Fue entonces cuando aparecieron los «fantasmas». Formas humanas con rasgos vagos aparecen en la oscuridad, retorciéndose y gimiendo de dolor mientras se acercan a los vivos. Las extrañas figuras no podían ser personas, recuerda Terao haber pensado con él durante cuatro años.

«Su apariencia… Era difícil ver quiénes eran, eran desconocidos. Creo que por eso me asusté», dice Terao, que ahora tiene 82 años. .

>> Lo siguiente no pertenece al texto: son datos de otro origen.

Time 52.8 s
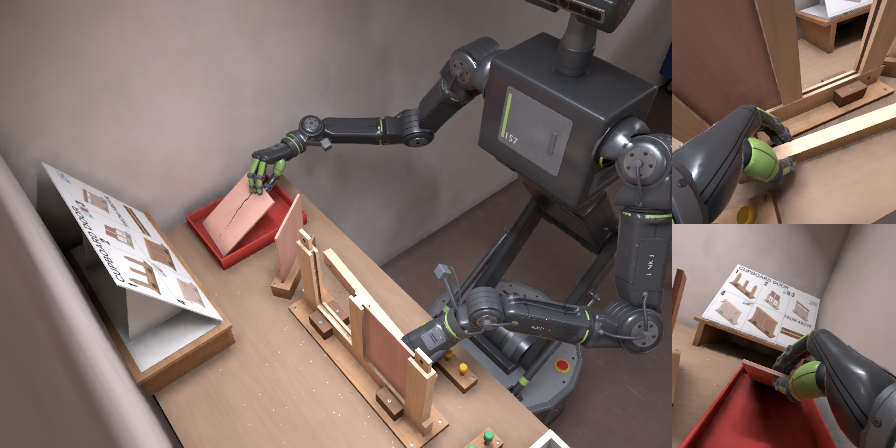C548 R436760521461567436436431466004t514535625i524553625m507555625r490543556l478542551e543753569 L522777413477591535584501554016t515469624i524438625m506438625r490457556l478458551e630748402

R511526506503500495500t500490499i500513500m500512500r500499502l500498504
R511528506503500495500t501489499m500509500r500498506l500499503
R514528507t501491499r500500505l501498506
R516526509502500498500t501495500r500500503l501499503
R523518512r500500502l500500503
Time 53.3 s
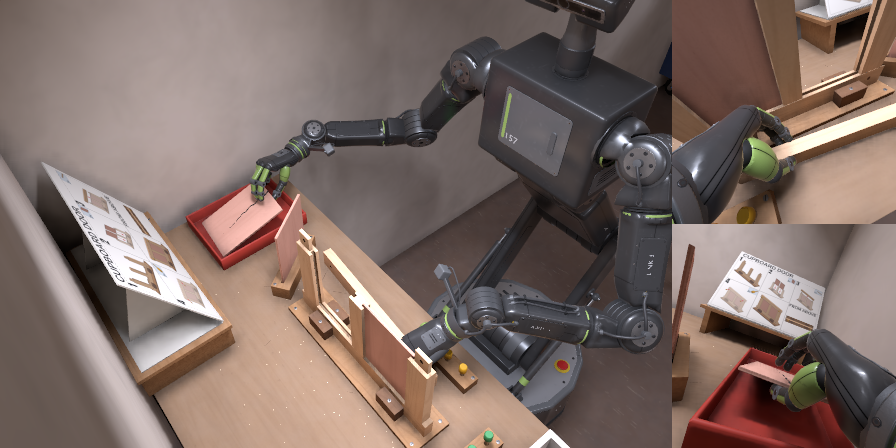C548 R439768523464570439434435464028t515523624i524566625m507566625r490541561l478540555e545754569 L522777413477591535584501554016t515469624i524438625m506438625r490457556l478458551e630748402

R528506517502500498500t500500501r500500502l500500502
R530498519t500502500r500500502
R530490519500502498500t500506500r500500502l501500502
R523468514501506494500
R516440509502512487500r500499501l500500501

Estos horribles recuerdos son de Hiroshima, Japón, el 6 de agosto de 1945. El joven Terao acababa de escapar del primer ataque nuclear del mundo.

A las 8:15 a. m., hora local japonesa, Enola Gay, una superfortaleza B-29 de la Fuerza Aérea de EE. UU., arrojó una bomba sobre la ciudad y sus aproximadamente 350.000 residentes.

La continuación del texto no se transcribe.